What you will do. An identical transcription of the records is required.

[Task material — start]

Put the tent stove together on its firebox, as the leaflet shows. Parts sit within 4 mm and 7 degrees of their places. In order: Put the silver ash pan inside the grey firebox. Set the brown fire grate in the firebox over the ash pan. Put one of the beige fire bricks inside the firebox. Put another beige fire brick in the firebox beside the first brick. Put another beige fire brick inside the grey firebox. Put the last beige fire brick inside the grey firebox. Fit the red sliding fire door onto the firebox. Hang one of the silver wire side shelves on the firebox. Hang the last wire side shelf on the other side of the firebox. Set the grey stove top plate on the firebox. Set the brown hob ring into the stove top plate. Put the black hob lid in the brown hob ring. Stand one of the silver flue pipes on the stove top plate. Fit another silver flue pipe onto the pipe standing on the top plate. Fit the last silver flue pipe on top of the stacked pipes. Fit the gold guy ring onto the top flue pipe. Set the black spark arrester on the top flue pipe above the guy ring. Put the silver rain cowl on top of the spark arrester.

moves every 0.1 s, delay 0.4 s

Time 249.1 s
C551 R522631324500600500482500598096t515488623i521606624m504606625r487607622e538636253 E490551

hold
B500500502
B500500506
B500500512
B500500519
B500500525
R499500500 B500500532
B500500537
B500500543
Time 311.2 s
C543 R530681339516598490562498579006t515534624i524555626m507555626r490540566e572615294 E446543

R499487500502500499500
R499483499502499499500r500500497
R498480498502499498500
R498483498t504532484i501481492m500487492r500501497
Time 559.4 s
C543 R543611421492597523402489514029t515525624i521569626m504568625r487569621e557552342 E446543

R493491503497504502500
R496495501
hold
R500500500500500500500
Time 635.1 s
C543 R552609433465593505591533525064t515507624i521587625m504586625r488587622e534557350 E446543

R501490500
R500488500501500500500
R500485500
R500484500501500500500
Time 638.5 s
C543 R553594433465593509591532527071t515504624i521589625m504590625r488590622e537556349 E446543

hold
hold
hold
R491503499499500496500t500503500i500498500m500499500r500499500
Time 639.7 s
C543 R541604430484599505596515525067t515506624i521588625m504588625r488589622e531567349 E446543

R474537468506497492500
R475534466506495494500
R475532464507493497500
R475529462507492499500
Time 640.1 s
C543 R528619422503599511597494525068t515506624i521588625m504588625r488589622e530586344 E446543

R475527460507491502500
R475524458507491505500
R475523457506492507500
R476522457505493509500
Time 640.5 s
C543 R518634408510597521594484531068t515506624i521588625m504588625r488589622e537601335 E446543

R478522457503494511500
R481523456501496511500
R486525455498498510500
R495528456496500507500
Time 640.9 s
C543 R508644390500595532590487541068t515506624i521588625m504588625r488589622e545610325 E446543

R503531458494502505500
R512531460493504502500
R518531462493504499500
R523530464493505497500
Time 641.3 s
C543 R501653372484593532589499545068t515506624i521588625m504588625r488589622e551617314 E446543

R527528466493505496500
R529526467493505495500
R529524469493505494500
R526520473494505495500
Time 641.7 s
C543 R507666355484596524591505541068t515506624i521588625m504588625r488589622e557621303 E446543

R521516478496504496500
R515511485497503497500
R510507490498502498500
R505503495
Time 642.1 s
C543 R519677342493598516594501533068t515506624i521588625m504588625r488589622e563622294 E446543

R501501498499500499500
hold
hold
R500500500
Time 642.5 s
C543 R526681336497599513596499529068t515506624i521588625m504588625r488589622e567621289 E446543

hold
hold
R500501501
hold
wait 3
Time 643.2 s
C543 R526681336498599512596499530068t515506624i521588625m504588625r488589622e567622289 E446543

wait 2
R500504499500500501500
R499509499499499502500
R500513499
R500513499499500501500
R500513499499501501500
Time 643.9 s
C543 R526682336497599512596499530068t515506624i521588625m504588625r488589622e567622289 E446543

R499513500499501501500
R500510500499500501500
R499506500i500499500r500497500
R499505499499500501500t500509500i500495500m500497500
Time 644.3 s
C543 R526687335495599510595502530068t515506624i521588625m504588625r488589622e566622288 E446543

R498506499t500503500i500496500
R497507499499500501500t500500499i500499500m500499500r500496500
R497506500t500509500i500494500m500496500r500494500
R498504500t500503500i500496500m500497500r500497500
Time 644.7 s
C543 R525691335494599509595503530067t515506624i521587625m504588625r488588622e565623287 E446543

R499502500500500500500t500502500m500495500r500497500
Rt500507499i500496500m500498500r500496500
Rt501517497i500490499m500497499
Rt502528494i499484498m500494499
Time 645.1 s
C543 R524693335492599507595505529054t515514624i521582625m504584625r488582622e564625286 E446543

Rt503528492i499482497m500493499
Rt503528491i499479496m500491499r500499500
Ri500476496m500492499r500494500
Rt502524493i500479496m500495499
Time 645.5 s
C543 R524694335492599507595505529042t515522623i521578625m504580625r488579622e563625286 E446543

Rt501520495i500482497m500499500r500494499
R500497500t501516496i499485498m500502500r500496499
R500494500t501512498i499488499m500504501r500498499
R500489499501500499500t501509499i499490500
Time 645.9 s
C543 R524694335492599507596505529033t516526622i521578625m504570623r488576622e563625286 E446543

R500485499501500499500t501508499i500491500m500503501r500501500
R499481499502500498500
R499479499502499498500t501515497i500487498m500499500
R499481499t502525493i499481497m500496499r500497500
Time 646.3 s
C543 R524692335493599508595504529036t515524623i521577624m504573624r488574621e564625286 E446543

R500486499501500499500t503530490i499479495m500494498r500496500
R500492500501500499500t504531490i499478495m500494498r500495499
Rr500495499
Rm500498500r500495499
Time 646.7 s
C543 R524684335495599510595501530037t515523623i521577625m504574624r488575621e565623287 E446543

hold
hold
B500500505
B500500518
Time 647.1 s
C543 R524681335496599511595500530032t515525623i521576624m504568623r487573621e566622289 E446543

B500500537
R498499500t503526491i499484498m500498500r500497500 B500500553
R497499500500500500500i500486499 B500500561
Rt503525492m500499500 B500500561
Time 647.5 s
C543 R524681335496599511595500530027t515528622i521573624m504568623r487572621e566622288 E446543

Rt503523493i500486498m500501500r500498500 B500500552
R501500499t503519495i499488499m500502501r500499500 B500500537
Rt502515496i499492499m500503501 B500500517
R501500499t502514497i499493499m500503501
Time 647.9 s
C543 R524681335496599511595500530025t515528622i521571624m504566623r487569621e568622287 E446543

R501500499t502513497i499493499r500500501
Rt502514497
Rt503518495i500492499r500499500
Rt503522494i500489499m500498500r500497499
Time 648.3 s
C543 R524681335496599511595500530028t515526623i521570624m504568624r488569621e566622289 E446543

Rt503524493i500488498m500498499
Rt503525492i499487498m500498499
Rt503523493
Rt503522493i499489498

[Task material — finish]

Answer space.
Put the tent stove together on its firebox, as the leaflet shows. Parts sit within 4 mm and 7 degrees of their places. In order: Put the silver ash pan inside the grey firebox. Set the brown fire grate in the firebox over the ash pan. Put one of the beige fire bricks inside the firebox. Put another beige fire brick in the firebox beside the first brick. Put another beige fire brick inside the grey firebox. Put the last beige fire brick inside the grey firebox. Fit the red sliding fire door onto the firebox. Hang one of the silver wire side shelves on the firebox. Hang the last wire side shelf on the other side of the firebox. Set the grey stove top plate on the firebox. Set the brown hob ring into the stove top plate. Put the black hob lid in the brown hob ring. Stand one of the silver flue pipes on the stove top plate. Fit another silver flue pipe onto the pipe standing on the top plate. Fit the last silver flue pipe on top of the stacked pipes. Fit the gold guy ring onto the top flue pipe. Set the black spark arrester on the top flue pipe above the guy ring. Put the silver rain cowl on top of the spark arrester.

moves every 0.1 s, delay 0.4 s

Time 249.1 s
C551 R522631324500600500482500598096t515488623i521606624m504606625r487607622e538636253 E490551

hold
B500500502
B500500506
B500500512
B500500519
B500500525
R499500500 B500500532
B500500537
B500500543
Time 311.2 s
C543 R530681339516598490562498579006t515534624i524555626m507555626r490540566e572615294 E446543

R499487500502500499500
R499483499502499499500r500500497
R498480498502499498500
R498483498t504532484i501481492m500487492r500501497
Time 559.4 s
C543 R543611421492597523402489514029t515525624i521569626m504568625r487569621e557552342 E446543

R493491503497504502500
R496495501
hold
R500500500500500500500
Time 635.1 s
C543 R552609433465593505591533525064t515507624i521587625m504586625r488587622e534557350 E446543

R501490500
R500488500501500500500
R500485500
R500484500501500500500
Time 638.5 s
C543 R553594433465593509591532527071t515504624i521589625m504590625r488590622e537556349 E446543

hold
hold
hold
R491503499499500496500t500503500i500498500m500499500r500499500
Time 639.7 s
C543 R541604430484599505596515525067t515506624i521588625m504588625r488589622e531567349 E446543

R474537468506497492500
R475534466506495494500
R475532464507493497500
R475529462507492499500
Time 640.1 s
C543 R528619422503599511597494525068t515506624i521588625m504588625r488589622e530586344 E446543

R475527460507491502500
R475524458507491505500
R475523457506492507500
R476522457505493509500
Time 640.5 s
C543 R518634408510597521594484531068t515506624i521588625m504588625r488589622e537601335 E446543

R478522457503494511500
R481523456501496511500
R486525455498498510500
R495528456496500507500
Time 640.9 s
C543 R508644390500595532590487541068t515506624i521588625m504588625r488589622e545610325 E446543

R503531458494502505500
R512531460493504502500
R518531462493504499500
R523530464493505497500
Time 641.3 s
C543 R501653372484593532589499545068t515506624i521588625m504588625r488589622e551617314 E446543

R527528466493505496500
R529526467493505495500
R529524469493505494500
R526520473494505495500
Time 641.7 s
C543 R507666355484596524591505541068t515506624i521588625m504588625r488589622e557621303 E446543

R521516478496504496500
R515511485497503497500
R510507490498502498500
R505503495
Time 642.1 s
C543 R519677342493598516594501533068t515506624i521588625m504588625r488589622e563622294 E446543

R501501498499500499500
hold
hold
R500500500
Time 642.5 s
C543 R526681336497599513596499529068t515506624i521588625m504588625r488589622e567621289 E446543

hold
hold
R500501501
hold
wait 3
Time 643.2 s
C543 R526681336498599512596499530068t515506624i521588625m504588625r488589622e567622289 E446543

wait 2
R500504499500500501500
R499509499499499502500
R500513499
R500513499499500501500
R500513499499501501500
Time 643.9 s
C543 R526682336497599512596499530068t515506624i521588625m504588625r488589622e567622289 E446543

R499513500499501501500
R500510500499500501500
R499506500i500499500r500497500
R499505499499500501500t500509500i500495500m500497500
Time 644.3 s
C543 R526687335495599510595502530068t515506624i521588625m504588625r488589622e566622288 E446543

R498506499t500503500i500496500
R497507499499500501500t500500499i500499500m500499500r500496500
R497506500t500509500i500494500m500496500r500494500
R498504500t500503500i500496500m500497500r500497500
Time 644.7 s
C543 R525691335494599509595503530067t515506624i521587625m504588625r488588622e565623287 E446543

R499502500500500500500t500502500m500495500r500497500
Rt500507499i500496500m500498500r500496500
Rt501517497i500490499m500497499
Rt502528494i499484498m500494499
Time 645.1 s
C543 R524693335492599507595505529054t515514624i521582625m504584625r488582622e564625286 E446543

Rt503528492i499482497m500493499
Rt503528491i499479496m500491499r500499500
Ri500476496m500492499r500494500
Rt502524493i500479496m500495499
Time 645.5 s
C543 R524694335492599507595505529042t515522623i521578625m504580625r488579622e563625286 E446543

Rt501520495i500482497m500499500r500494499
R500497500t501516496i499485498m500502500r500496499
R500494500t501512498i499488499m500504501r500498499
R500489499501500499500t501509499i499490500
Time 645.9 s
C543 R524694335492599507596505529033t516526622i521578625m504570623r488576622e563625286 E446543

R500485499501500499500t501508499i500491500m500503501r500501500
R499481499502500498500
R499479499502499498500t501515497i500487498m500499500
R499481499t502525493i499481497m500496499r500497500
Time 646.3 s
C543 R524692335493599508595504529036t515524623i521577624m504573624r488574621e564625286 E446543

R500486499501500499500t503530490i499479495m500494498r500496500
R500492500501500499500t504531490i499478495m500494498r500495499
Rr500495499
Rm500498500r500495499
Time 646.7 s
C543 R524684335495599510595501530037t515523623i521577625m504574624r488575621e565623287 E446543

hold
hold
B500500505
B500500518
Time 647.1 s
C543 R524681335496599511595500530032t515525623i521576624m504568623r487573621e566622289 E446543

B500500537
R498499500t503526491i499484498m500498500r500497500 B500500553
R497499500500500500500i500486499 B500500561
Rt503525492m500499500 B500500561
Time 647.5 s
C543 R524681335496599511595500530027t515528622i521573624m504568623r487572621e566622288 E446543

Rt503523493i500486498m500501500r500498500 B500500552
R501500499t503519495i499488499m500502501r500499500 B500500537
Rt502515496i499492499m500503501 B500500517
R501500499t502514497i499493499m500503501
Time 647.9 s
C543 R524681335496599511595500530025t515528622i521571624m504566623r487569621e568622287 E446543

R501500499t502513497i499493499r500500501
Rt502514497
Rt503518495i500492499r500499500
Rt503522494i500489499m500498500r500497499
Time 648.3 s
C543 R524681335496599511595500530028t515526623i521570624m504568624r488569621e566622289 E446543

Rt503524493i500488498m500498499
Rt503525492i499487498m500498499
Rt503523493
Rt503522493i499489498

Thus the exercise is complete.